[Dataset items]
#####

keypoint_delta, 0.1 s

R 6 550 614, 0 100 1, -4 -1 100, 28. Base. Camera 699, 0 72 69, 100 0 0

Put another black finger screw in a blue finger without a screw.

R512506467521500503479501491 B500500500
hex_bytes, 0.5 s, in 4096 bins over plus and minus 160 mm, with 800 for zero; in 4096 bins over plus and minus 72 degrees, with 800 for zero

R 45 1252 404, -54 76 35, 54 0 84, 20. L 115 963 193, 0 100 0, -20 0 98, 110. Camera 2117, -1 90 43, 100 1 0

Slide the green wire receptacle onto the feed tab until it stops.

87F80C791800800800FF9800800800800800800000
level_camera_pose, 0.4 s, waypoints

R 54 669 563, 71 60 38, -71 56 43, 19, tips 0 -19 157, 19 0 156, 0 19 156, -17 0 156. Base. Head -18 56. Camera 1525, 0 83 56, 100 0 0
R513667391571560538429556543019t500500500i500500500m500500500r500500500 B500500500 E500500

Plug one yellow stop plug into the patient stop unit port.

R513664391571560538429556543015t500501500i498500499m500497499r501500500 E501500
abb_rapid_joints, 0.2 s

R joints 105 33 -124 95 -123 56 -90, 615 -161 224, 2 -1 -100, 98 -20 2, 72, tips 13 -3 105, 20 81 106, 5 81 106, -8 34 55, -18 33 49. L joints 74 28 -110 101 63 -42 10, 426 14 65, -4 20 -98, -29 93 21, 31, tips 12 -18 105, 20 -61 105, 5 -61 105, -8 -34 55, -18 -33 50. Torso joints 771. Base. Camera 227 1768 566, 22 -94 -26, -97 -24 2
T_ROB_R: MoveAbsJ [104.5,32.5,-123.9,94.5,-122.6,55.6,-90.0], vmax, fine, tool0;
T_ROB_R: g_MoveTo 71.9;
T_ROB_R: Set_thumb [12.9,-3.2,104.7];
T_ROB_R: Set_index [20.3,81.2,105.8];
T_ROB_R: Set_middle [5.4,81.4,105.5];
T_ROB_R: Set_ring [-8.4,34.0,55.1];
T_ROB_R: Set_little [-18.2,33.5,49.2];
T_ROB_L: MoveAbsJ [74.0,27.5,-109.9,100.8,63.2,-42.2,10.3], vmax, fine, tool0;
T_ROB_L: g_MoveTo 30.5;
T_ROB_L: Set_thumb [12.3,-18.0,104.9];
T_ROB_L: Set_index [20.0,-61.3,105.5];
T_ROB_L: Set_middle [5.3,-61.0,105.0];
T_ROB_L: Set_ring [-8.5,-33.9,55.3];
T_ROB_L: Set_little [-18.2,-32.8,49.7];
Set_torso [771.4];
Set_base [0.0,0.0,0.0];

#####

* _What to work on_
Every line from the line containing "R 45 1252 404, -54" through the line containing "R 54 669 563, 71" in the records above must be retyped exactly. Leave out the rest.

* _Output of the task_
R 45 1252 404, -54 76 35, 54 0 84, 20. L 115 963 193, 0 100 0, -20 0 98, 110. Camera 2117, -1 90 43, 100 1 0

Slide the green wire receptacle onto the feed tab until it stops.

87F80C791800800800FF9800800800800800800000
level_camera_pose, 0.4 s, waypoints

R 54 669 563, 71 60 38, -71 56 43, 19, tips 0 -19 157, 19 0 156, 0 19 156, -17 0 156. Base. Head -18 56. Camera 1525, 0 83 56, 100 0 0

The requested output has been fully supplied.